Thanks for reading my article and commenting in it. Thanks, too, for sharing my Hub.

As you know from reading my Hub about the salvage operations involving Nuestra Señora de Atocha, I've been to the Mel Fisher Maritime Museum in Key West. I enjoyed working backwards from that point and doing research regarding the history of the ship.


Denise Handlon profile image

Denise Handlon 4 years ago from North Carolina

Interesting, now that I read the second one first, I wish I had read them in reverse, haha. Very cool...I love the whole concept of shipwrecks and treasure beneath the sea (or buried treasure). NC has a rich history of treasures and pirate lore. Rated up/I


Daisy Mariposa profile image

Daisy Mariposa 4 years ago from Orange County (Southern California) Author

Denise,

Thanks for reading both of my Nuestra Señora de Atocha articles. I'm glad you enjoyed them.
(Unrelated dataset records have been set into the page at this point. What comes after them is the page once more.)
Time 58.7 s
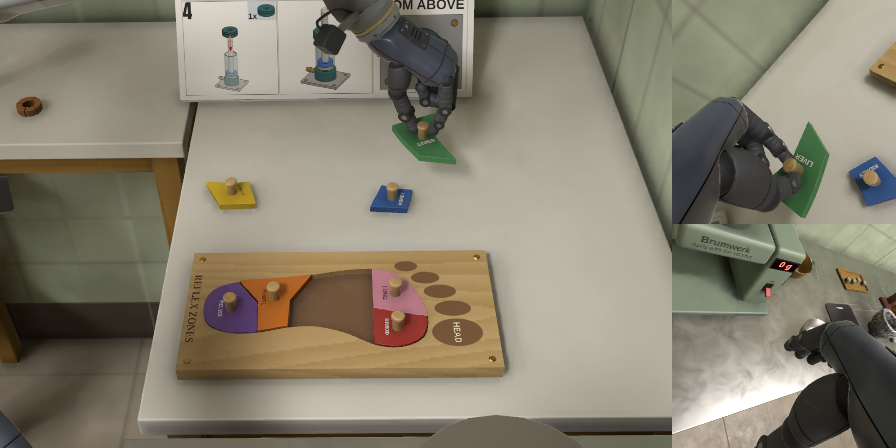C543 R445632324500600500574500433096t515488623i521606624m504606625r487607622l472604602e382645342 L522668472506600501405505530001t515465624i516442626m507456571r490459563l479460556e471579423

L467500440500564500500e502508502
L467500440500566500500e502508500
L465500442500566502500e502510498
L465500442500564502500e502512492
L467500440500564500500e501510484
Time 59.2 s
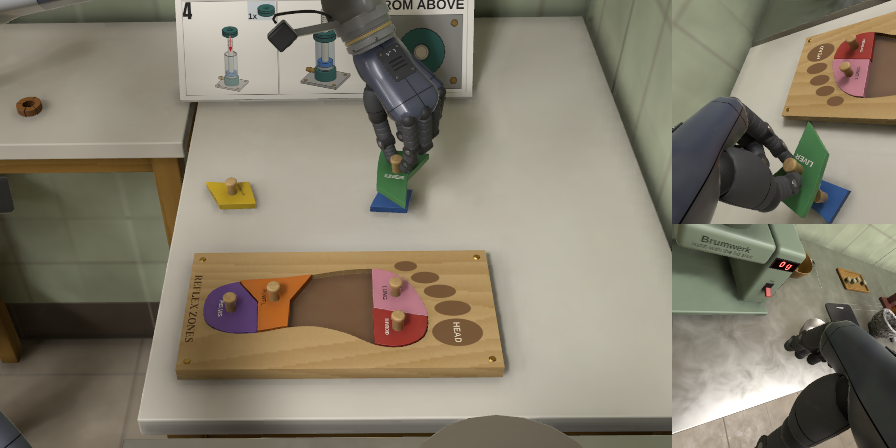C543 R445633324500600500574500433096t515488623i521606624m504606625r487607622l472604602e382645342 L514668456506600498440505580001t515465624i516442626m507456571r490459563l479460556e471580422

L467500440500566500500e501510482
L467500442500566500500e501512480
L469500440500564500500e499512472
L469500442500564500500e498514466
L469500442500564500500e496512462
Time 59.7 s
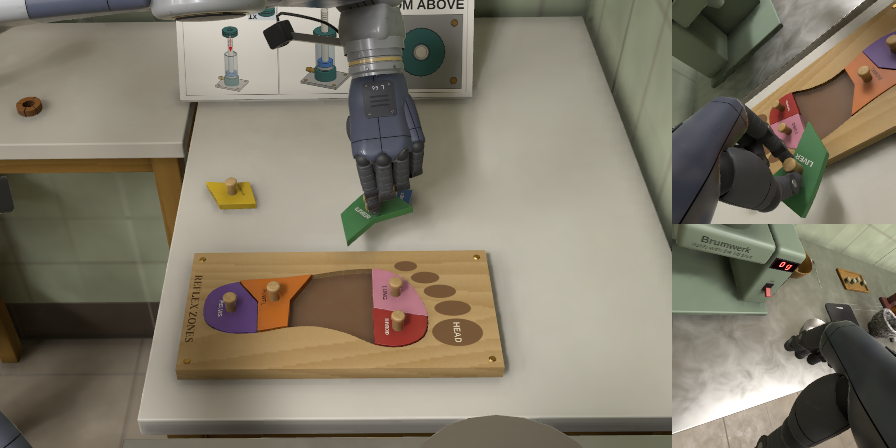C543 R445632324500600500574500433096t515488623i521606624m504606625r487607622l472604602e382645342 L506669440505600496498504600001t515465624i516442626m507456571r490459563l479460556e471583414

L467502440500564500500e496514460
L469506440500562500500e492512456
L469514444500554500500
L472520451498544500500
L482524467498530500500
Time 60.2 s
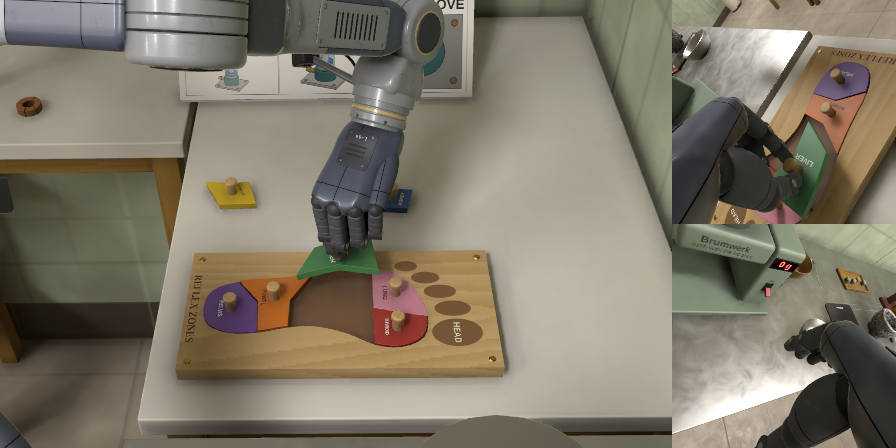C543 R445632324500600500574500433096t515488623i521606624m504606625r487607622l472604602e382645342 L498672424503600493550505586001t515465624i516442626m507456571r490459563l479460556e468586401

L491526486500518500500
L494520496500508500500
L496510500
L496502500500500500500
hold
I learned a lot from doing the research for this Hub. I knew about the salvage operations, having visited Mel Fisher's museum, but I didn't know a lot about the ship's history.


DDE profile image

DDE 3 years ago from Dubrovnik, Croatia

Great hub, an educational hub, interesting, informative, I voted up and useful you certainly did your research to perfection and I enjoy reading your hubs.


Daisy Mariposa profile image

Daisy Mariposa 3 years ago from Orange County (Southern California) Author

Devika (DDE),

Thanks for reading my article and posting your comment. I appreciate your very kind words.

I wrote an article about Mel Fisher's museum in Key West, Florida after I published this Hub. My having visited the museum is what caused me to be curious about the history of the Atocha.


AudreyHowitt profile image

AudreyHowitt 3 years ago from California

Such a well put together hub! This makes me want to go treasure hunting!


Daisy Mariposa profile image

Daisy Mariposa 3 years ago from Orange County (Southern California) Author

Audrey,

Thanks for reading my article and posting your comment. I appreciate your very kind words. If you get a chance, you might like to read my article about the Mel Fisher Maritime Museum and the salvage operations related to the Nuestra Señora de Atocha.


Vellur profile image

Vellur 2 years ago from Dubai

Interesting facts about the Nuestra Señora de Atocha. Came back to read again.


Daisy Mariposa profile image

Daisy Mariposa 2 years ago from Orange County (Southern California) Author

Nithya (Vellur),

Thanks for returning a second time to read my article about the sinking of the Nuestra Señora de Atocha. I appreciate your support of my writing.